Most people without children who rent could probably spend much less money on rent by finding lower quality housing, sharing rooms, etc. There are certain lower limits that people aren't willing to go below (most of us probably wouldn't want to live in an apartment with concrete floors, no shower, and lots of cockroaches, even if that allowed us to donate extra money). But there is probably plenty of realistic conceptual space between the millionaire who spends lots of money on an expensive house and the impoverished person living with multiple roommates in low-quality housing.

A somewhat meandering follow-up: I have an idea that isn't fully clear in my head, but I want to share the rough idea of it. I think that one of the difficulties is that when we use our own life examples there are often many hidden benefits that don't get calculated clearly/directly into the income. Some things can be roughly calculated if we put some effort (health insurance, the quality of housing, how stably is the job, the length of commute), and some things are really really hard to put a price on (having a family support network, local knowledge of which shops sell cheap vegetables that are still good quality, speaking the local language well-enough to make friends).

Maybe an economist would think of these as "investments in human capital." If a person has these things, it is really easy to forget how hard it is to exist without them. I think of the cliché of a millionaire pretending to slum around as a homeless person. But to be serious: if a person has a university education, and a strong professional network, healthy emotional relationships with family, and good physical health, and professional stability, and a well-funded retirement account, it can be really hard to imagine life without those things. If a person hasn't had all these "investments in human capital" then it is really really challenging to make a good life situation for yourself. When I think about a person living in an expensive city on $15,000 or $20,000 per year, I wonder how much has been invested in these people so that they are able to live so frugally. How different does it look if a person lacks that investment?

Could I live on 40k in NYC if I had all of the above-listed "investments?" Probably, yeah. Could I do it if I had none of them? I bet that I wouldn't be able to.

Maybe we should base the norm/standard on something like disposable income rather than income? The suggestions for how much to donate based on income can serve as rough guidance, but probably shouldn't be interpreted very strictly, since the same income in different places ends up looking very different.

I've never lived in New York on $40,000/year, but I imagine that I would be constantly stressed and unable to think of other people's needs.

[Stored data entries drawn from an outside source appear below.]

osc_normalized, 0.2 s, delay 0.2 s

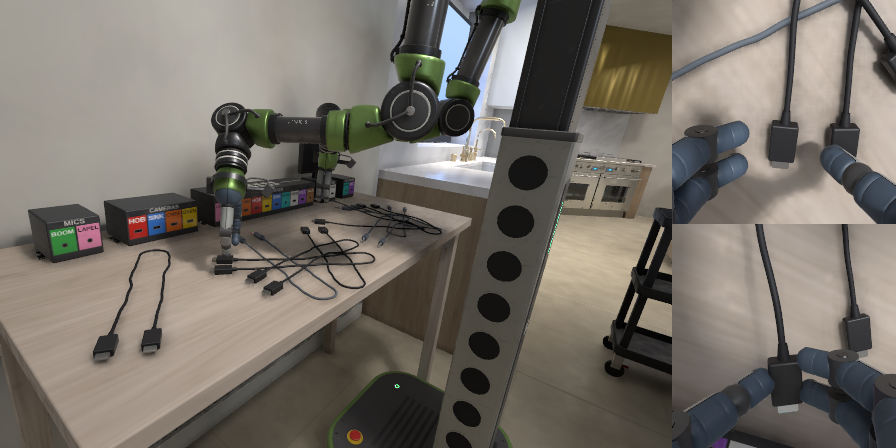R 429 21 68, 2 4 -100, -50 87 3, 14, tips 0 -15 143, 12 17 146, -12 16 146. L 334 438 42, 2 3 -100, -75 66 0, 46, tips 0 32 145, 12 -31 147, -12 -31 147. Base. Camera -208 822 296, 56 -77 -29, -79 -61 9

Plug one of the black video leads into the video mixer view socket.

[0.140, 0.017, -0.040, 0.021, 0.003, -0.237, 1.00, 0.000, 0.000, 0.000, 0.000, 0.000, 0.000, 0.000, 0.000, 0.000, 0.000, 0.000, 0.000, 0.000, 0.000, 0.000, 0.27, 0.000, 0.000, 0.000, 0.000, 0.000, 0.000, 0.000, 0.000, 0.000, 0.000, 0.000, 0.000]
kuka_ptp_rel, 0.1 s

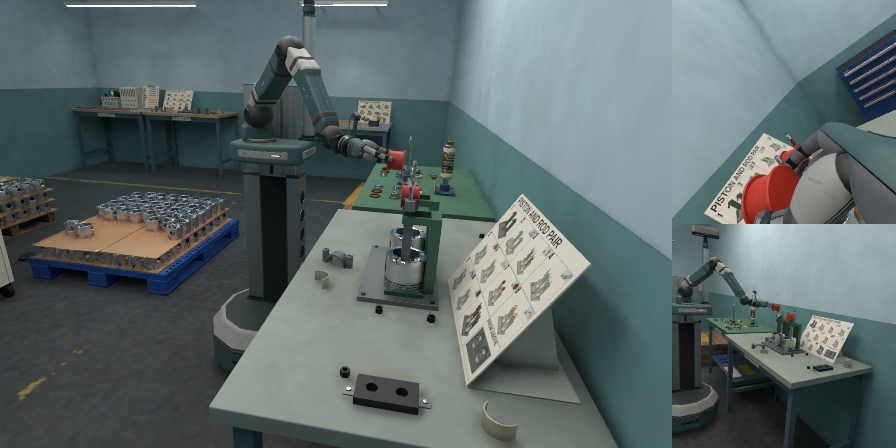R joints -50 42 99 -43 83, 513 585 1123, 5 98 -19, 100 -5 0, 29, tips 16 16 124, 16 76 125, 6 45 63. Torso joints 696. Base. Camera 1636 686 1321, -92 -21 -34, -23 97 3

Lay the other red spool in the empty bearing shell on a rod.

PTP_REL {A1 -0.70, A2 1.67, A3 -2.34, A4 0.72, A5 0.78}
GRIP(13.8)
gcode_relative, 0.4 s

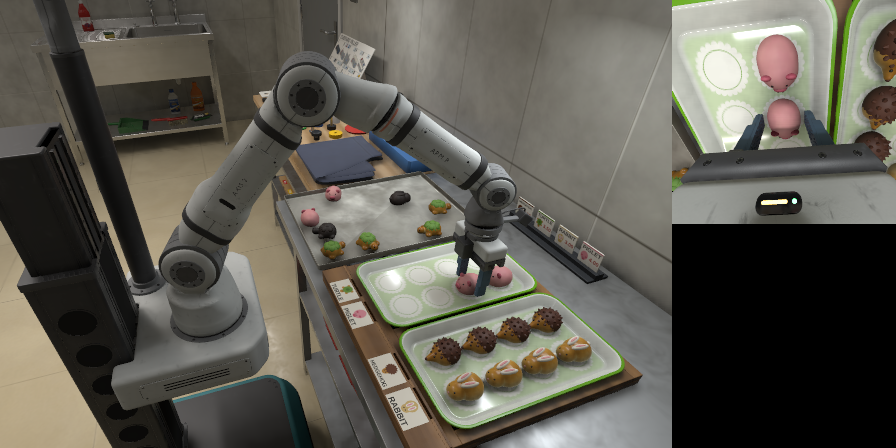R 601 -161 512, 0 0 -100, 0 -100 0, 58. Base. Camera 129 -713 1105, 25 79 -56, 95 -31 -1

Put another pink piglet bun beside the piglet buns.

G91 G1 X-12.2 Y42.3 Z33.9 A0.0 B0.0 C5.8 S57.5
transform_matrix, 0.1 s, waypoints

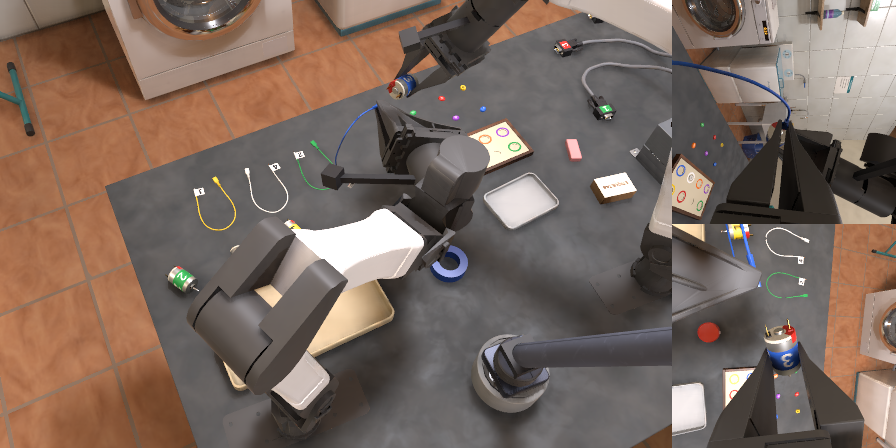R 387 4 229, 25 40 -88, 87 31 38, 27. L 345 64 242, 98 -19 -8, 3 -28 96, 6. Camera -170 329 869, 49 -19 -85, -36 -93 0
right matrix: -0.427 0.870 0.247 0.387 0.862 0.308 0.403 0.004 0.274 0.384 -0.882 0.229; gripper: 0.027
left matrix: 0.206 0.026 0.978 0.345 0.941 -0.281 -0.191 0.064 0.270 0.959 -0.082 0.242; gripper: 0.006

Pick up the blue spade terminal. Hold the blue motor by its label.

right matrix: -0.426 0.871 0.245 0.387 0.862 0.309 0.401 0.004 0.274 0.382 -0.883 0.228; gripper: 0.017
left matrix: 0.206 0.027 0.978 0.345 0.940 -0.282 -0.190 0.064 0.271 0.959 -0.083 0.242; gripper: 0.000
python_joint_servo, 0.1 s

That might be more than what 95% of the human population earns, but expenses are also higher for people in New York than for 99% (a guess) of the human population.

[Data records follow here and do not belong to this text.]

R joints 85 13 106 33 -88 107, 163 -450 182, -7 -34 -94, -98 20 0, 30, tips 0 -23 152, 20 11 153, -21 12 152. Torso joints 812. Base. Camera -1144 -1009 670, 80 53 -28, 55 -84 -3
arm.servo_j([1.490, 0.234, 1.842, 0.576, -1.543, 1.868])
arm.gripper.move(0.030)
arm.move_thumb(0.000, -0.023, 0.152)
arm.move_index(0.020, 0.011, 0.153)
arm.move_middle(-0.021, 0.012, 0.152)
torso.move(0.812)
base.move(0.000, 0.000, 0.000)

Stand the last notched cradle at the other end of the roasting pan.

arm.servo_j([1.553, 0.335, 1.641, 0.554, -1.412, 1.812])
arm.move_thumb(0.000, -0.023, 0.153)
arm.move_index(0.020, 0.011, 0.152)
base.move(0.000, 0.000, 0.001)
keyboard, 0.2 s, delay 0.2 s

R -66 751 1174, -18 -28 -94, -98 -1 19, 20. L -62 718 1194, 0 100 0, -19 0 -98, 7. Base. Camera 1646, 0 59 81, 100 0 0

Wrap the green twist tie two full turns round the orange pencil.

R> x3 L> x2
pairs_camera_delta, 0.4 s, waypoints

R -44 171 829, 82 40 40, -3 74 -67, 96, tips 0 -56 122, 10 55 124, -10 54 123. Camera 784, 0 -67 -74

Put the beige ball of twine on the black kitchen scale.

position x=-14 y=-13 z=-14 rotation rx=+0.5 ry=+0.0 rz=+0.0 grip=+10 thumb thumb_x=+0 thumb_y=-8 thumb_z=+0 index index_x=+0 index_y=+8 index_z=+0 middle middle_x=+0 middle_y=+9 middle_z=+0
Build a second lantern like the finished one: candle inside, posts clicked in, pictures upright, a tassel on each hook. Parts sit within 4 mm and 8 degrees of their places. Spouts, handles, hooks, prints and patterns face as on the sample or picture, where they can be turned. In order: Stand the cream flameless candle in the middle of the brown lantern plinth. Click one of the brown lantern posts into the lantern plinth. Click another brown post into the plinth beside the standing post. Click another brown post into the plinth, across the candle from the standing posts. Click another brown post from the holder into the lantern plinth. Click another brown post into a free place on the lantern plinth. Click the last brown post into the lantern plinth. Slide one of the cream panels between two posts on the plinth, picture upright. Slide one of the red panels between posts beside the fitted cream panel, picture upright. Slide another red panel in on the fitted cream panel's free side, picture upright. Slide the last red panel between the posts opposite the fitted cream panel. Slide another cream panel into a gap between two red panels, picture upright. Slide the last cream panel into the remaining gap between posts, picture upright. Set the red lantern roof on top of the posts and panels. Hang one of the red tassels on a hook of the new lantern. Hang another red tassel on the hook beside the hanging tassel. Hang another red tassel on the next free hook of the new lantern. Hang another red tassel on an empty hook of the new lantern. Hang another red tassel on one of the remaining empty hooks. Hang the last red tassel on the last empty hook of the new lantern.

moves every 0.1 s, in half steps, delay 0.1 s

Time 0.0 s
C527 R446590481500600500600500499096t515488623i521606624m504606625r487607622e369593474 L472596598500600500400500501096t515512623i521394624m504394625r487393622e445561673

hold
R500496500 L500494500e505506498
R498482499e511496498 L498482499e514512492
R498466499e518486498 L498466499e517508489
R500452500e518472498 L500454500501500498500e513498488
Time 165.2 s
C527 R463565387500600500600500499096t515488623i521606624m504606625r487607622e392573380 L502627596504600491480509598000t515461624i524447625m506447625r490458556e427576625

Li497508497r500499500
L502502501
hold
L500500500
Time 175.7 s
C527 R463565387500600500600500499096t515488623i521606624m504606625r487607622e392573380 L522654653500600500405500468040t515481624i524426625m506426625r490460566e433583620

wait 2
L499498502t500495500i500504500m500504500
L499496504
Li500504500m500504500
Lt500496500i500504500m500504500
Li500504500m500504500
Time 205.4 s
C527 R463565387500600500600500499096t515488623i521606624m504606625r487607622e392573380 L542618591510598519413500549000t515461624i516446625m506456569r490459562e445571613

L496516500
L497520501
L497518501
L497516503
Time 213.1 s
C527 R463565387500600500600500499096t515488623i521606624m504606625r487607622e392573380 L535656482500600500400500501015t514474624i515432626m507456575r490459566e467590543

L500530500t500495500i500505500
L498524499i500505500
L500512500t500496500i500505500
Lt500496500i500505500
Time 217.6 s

Assuming no sort of family/support network, that would be really hard. What sort of housing/medicine/food/clothing/lifestyle can a person afford in New York on 40k per year?[1] $40,000/year in Oklahoma City might be fairly comfortable, and in Chengdu or Chennai or Cairo it might be a very comfortable lifestyle, but in New York it would be... quite a bit less comfortable. It might not even be a living wage.[2]

I'm guessing that many of the people who are able to donate 10% (or more) while having good salaries would find it really hard to keep doing that if they lived at that standard (the standard of living that a 40,000 USD pre-tax income in New York City allows). Is it possible, and would some do it? Yes, there are some paragons of virtue who would be able to make that work. But for most of us, I think that would be too challenging.

  1. ^

    In this scenario, if we aren't crashing on a friend's/relative's sofa, and we can't afford university education or similar training, and we don't know about the local networks (like Buy Nothing Facebook groups or Freecycle communities)

  2. ^

    Although depending on the sacrifices you are willing to make, you would probably live on it. There are certainly people in New York City that survive on that amount or less per year.